Queer mechanics? Yes, please! I’d hire them to fix my oil leak any day!
Did you know LGBTQ auto shops were a thing? It makes sense that they would exist, but not many are known. And now, three are getting the attention they rightfully deserve.
As they told NBC News, El Scherker decided in 2014 to join the queer autoshop Repair Revolution in Seattle, Washington. This was after they spent years in a toxic work environment that they say was full of transphobic harassment.
“I walked in, talked to the owner, Eli, and was working there the next week,” Scherker told NBC News. “Working there gave me the confidence to realize I actually wanted to stay in the industry. Eli was creating space for folks and customers who needed it, you know? And they had a lot of patience with me from the beginning. Within a few weeks, I was working there full time.”
Mechanic Eli Allison, who also uses they/them pronouns, created the autoshop in 2012 as an oasis from the toxicity of the industry.
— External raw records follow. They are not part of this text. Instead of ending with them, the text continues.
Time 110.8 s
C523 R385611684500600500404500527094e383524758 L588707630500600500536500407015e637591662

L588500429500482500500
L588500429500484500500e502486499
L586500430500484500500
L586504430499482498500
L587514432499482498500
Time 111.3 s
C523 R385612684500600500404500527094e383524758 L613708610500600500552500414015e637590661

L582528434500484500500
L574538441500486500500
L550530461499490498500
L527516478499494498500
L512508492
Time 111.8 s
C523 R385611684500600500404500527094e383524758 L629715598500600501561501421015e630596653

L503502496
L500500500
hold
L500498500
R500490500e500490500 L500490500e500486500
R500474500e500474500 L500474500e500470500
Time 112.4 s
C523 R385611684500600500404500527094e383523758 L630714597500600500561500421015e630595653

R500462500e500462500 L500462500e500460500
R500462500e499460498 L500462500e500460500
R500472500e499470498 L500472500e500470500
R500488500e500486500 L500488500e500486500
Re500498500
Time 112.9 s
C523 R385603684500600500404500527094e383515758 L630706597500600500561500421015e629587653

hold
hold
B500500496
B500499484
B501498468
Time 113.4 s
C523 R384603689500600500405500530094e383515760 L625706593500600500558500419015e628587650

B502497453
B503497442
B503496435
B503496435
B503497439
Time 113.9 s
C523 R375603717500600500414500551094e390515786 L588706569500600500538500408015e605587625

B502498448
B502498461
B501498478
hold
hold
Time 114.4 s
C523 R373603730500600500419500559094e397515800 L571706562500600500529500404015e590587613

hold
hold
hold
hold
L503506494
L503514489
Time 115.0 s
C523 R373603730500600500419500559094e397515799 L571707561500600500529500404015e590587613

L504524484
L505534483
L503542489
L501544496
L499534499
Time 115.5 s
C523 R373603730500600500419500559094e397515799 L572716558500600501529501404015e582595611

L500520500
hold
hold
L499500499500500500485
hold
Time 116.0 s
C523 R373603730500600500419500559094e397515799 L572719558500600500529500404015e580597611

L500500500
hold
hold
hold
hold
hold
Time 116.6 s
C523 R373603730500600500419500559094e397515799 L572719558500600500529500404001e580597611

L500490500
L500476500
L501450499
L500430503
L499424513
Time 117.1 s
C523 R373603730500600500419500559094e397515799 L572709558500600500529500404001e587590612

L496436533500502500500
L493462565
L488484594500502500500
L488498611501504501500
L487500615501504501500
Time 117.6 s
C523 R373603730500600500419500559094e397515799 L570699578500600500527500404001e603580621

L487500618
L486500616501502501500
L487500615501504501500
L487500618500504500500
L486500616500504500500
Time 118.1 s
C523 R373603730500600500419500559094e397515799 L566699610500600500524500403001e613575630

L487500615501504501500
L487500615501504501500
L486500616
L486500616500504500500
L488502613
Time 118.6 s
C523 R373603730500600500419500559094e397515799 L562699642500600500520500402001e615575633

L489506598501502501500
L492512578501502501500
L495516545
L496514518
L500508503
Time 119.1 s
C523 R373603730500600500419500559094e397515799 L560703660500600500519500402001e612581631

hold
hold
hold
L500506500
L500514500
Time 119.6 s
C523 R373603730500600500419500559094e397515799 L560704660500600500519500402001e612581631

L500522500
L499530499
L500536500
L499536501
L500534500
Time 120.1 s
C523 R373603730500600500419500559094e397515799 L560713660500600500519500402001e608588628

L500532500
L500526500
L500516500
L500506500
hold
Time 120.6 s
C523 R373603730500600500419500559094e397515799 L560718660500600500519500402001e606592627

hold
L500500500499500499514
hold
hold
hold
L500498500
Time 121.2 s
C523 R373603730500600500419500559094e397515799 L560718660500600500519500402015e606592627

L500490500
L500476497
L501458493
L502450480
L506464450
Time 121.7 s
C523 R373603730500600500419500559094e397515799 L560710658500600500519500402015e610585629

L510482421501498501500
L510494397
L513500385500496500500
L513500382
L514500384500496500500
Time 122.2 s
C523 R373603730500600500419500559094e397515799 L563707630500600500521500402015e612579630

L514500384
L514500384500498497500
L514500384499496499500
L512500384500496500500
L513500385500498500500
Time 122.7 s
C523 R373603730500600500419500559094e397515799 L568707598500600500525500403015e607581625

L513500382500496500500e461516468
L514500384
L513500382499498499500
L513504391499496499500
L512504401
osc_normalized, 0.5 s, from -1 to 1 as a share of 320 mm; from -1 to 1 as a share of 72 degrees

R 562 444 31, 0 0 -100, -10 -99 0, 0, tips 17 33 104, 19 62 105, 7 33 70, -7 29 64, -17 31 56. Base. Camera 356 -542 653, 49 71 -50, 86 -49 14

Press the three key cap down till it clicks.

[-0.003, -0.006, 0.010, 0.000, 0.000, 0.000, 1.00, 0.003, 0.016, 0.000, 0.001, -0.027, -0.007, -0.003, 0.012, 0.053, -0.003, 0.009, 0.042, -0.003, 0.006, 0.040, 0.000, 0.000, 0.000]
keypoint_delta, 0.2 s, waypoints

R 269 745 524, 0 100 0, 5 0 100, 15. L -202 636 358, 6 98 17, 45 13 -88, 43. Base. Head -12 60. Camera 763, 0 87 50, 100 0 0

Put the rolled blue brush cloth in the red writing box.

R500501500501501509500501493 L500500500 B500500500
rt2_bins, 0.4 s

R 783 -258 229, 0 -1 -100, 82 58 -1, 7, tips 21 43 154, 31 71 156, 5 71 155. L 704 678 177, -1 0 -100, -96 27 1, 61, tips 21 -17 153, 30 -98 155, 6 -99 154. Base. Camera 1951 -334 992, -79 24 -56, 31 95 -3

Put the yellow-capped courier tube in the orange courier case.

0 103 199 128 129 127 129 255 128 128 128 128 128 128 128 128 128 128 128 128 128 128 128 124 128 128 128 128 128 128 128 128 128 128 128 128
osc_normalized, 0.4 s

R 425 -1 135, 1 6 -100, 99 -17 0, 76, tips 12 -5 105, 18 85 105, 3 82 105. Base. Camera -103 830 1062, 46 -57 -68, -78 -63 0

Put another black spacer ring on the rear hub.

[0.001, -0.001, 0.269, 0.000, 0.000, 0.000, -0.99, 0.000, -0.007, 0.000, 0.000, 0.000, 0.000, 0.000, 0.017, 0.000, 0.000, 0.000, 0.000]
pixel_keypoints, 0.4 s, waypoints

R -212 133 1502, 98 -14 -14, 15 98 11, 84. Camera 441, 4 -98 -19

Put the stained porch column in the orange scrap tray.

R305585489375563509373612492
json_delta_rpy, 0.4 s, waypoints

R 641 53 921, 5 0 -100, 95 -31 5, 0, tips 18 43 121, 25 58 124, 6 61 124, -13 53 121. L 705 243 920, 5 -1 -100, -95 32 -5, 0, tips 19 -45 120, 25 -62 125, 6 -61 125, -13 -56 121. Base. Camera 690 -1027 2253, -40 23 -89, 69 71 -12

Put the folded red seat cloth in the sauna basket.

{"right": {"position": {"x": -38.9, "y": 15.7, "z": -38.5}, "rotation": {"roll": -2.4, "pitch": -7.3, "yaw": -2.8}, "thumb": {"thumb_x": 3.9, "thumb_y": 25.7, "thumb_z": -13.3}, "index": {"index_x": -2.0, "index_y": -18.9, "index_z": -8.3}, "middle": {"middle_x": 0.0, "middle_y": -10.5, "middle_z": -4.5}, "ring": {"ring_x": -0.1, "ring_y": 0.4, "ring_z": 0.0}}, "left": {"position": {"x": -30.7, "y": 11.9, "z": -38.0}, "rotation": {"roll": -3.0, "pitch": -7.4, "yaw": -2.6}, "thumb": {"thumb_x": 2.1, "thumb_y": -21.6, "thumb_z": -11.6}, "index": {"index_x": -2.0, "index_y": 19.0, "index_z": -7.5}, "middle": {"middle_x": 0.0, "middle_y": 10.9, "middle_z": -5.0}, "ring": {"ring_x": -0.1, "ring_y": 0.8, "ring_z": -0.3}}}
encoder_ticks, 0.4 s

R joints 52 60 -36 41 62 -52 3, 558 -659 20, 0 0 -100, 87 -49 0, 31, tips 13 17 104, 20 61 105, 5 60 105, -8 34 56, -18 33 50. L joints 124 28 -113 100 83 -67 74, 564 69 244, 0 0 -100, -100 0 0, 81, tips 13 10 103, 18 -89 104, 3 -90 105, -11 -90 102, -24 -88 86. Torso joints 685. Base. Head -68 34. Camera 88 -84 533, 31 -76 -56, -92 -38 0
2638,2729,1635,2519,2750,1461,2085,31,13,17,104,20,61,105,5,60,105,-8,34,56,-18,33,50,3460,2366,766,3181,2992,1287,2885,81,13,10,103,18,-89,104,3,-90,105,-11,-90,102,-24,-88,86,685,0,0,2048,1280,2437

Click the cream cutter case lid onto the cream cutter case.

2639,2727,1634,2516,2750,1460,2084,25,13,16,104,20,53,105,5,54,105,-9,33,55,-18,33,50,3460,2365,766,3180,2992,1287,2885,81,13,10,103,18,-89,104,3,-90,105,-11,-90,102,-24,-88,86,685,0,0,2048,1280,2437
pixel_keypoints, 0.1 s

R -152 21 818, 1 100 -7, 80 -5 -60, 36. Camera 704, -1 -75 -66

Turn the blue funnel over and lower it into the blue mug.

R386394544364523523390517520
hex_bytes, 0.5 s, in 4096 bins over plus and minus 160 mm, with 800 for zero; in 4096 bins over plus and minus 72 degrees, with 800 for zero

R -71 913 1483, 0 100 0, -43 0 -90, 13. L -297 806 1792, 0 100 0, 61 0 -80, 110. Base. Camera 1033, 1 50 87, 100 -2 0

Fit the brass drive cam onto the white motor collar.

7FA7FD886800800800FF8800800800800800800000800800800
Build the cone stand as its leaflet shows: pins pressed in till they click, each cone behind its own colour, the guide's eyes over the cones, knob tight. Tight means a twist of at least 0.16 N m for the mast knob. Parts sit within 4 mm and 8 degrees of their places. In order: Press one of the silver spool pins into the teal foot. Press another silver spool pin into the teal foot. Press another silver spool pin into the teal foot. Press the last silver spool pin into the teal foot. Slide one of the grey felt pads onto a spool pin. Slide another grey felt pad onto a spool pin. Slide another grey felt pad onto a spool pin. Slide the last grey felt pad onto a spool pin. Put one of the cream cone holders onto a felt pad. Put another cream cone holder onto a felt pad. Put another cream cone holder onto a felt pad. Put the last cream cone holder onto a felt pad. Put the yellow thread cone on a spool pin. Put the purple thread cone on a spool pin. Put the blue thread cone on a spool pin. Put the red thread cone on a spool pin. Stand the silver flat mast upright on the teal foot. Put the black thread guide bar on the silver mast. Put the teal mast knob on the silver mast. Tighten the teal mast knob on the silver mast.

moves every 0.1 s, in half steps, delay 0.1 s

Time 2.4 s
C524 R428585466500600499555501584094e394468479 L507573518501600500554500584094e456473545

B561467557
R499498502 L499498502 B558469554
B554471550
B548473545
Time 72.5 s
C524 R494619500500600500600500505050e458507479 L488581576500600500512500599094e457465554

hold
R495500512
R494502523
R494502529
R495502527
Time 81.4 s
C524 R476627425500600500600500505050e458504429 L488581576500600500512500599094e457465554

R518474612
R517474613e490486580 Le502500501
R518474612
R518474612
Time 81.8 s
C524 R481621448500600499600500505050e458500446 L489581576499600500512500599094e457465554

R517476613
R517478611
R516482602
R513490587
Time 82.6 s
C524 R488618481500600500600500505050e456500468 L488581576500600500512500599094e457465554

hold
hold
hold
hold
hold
“I was told, if you want to be successful, just put your head down, do well,” Allison said. “You have to work twice as hard. I used a female name and pronouns at the time, and it was as if I represented all women and queer people to them, so I had to prove that women can do this work. It was like, if you want to do this, you have to be OK with dudes sexually harassing you in the tool room — just really insane stuff. And every person that I’ve interviewed for a technician position that is either female or queer has had just horrible stories of what they endured in order to make it in this profession.”
Then in 2020, Scherker left Repair Revolution and moved to Portland Oregon. There, they opened their own shop called Stargazer Garage. But these aren’t the only queer-owned autorepair services in the country. Six years ago, Austin, Texas resident Sarah Tilton founded Yes We Can Auto Repair. The mobile mechanic service is said to be a backbone within the drag community. Unfortunately, many drag queens in Austin don’t feel safe to seek assistance in regular auto repair shops.
“One of the [drag queens], he walked into a shop and said it was like being back in high school again, being bullied for being gay,” Tilton said. “So I did a comparison quote and helped him out, and it was a much better experience, much less traumatic. In an ideal world, it would be nice to see the industry change, for people to stop having these experiences. But I don’t see it changing anytime soon.”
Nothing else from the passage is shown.